This year makes thirty-one years that two friends and I have spent a day in late November or early December baking cookies together. Somewhere early on, we dubbed it “The Cookie Bake” and it has continued for more than a quarter of a century. For weeks prior we search our recipe files, magazines and online recipes to choose the cookies we’ll bring to “The Bake.”

Last year we created a cookbook comprised of our favorite cookie recipes, personal essays, and tons of pictures. It was a big project, but so much fun to look back over our thirty years of baking together.

Now here’s the shameless self-promotion part!

If you are looking for a one-of-a-kind gift for someone who bakes, or loves to eat cookies, you can order a copy of The Heart Bakers. To quote my five year old grandson, “How cool is that?”We’ve received great feedback from last year’s recipients of the cookbook and wanted to share it with a broader audience.

Here’s how you can order one.
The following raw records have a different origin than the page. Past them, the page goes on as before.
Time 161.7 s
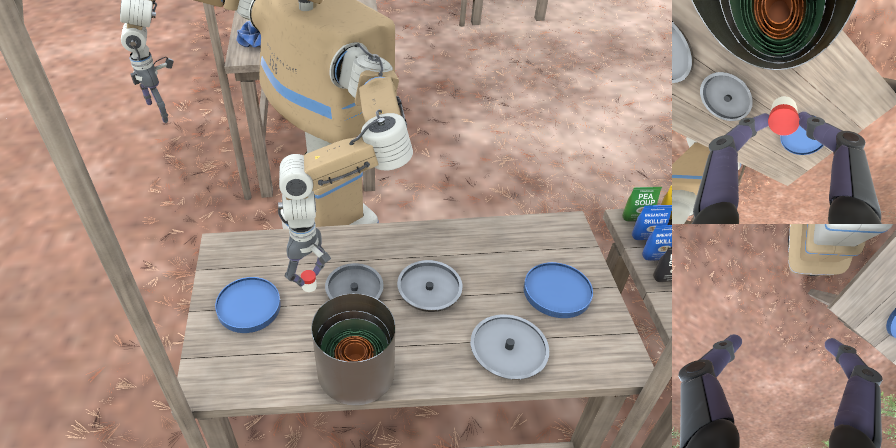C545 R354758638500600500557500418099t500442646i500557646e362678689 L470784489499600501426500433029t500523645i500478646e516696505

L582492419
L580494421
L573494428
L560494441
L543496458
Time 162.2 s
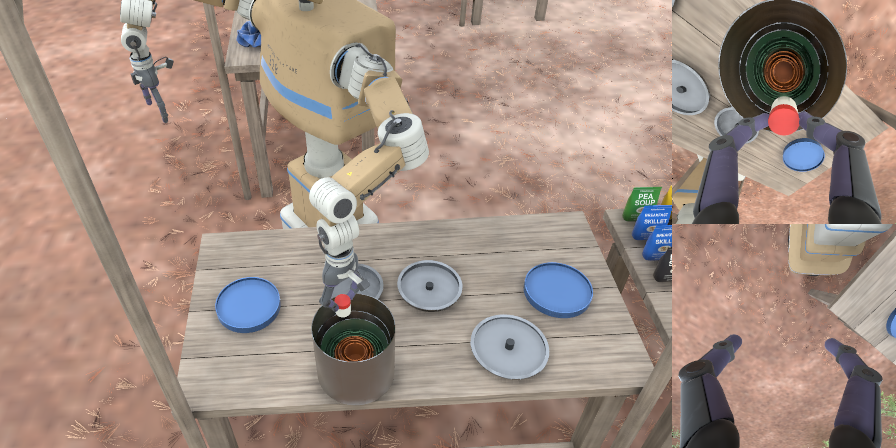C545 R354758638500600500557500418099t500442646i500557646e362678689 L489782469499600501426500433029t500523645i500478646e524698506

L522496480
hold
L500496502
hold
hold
There’s still time to make it a Christmas gift. Just follow this link.


And as a special treat, I’m including one of the essays I wrote for the book. It seemed especially appropriate given the focus of this blog.
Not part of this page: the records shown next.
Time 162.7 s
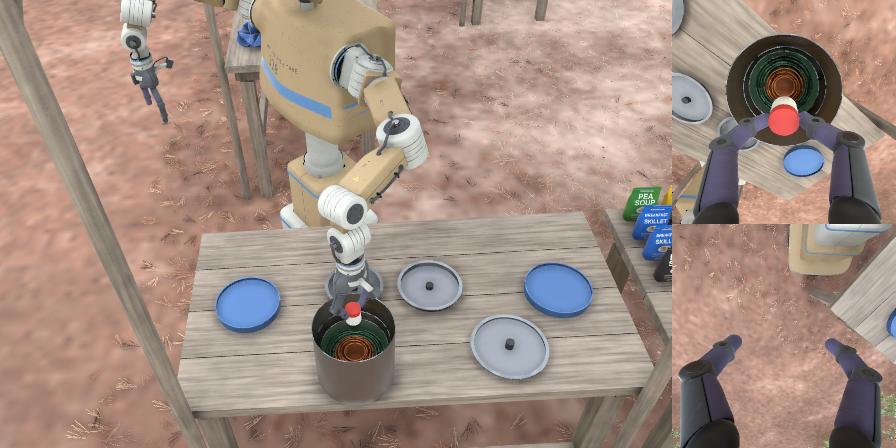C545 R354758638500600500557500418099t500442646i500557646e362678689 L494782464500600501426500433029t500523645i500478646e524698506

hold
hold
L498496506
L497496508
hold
Growing Old is Not for Wimps

I’ve been fortunate to know two remarkable women as role models when it comes to aging with grace, dignity and continuing passion for life. My mother, who died over twenty years ago at age 84, and my mother-in-law who is still very much alive and active, are my sheroes. My mother-in-law is fond of saying, “Growing old isn’t for wimps.” Of course when I started participating in the Cookie Bake all those years ago, I had no idea what the words meant. Not really. These days two of us are card carrying members of the Medicare gang, and proud of it. While we’re still in good health and great shape, the way we approach the Cookie Bake has changed.

Early on I was filled with boundless energy. It was easy to pack up the ingredients for the recipes I’d selected, along with the boxes of bowls, mixers, scrapers, cookie sheets and other assorted paraphernalia I’d need to bring my cookies into being. I’d load everything in the car and make the hour-long drive to Rebecca’s house. Neither snow nor cold nor icy roads deterred me. After all, I grew up in Wyoming, where learning to drive in snow is a rite of passage.

We’d stand all day mixing our recipes, portioning them out onto cookie sheets, jockeying for time in the oven, and then piling the finished products on cooling racks, talking and laughing nonstop.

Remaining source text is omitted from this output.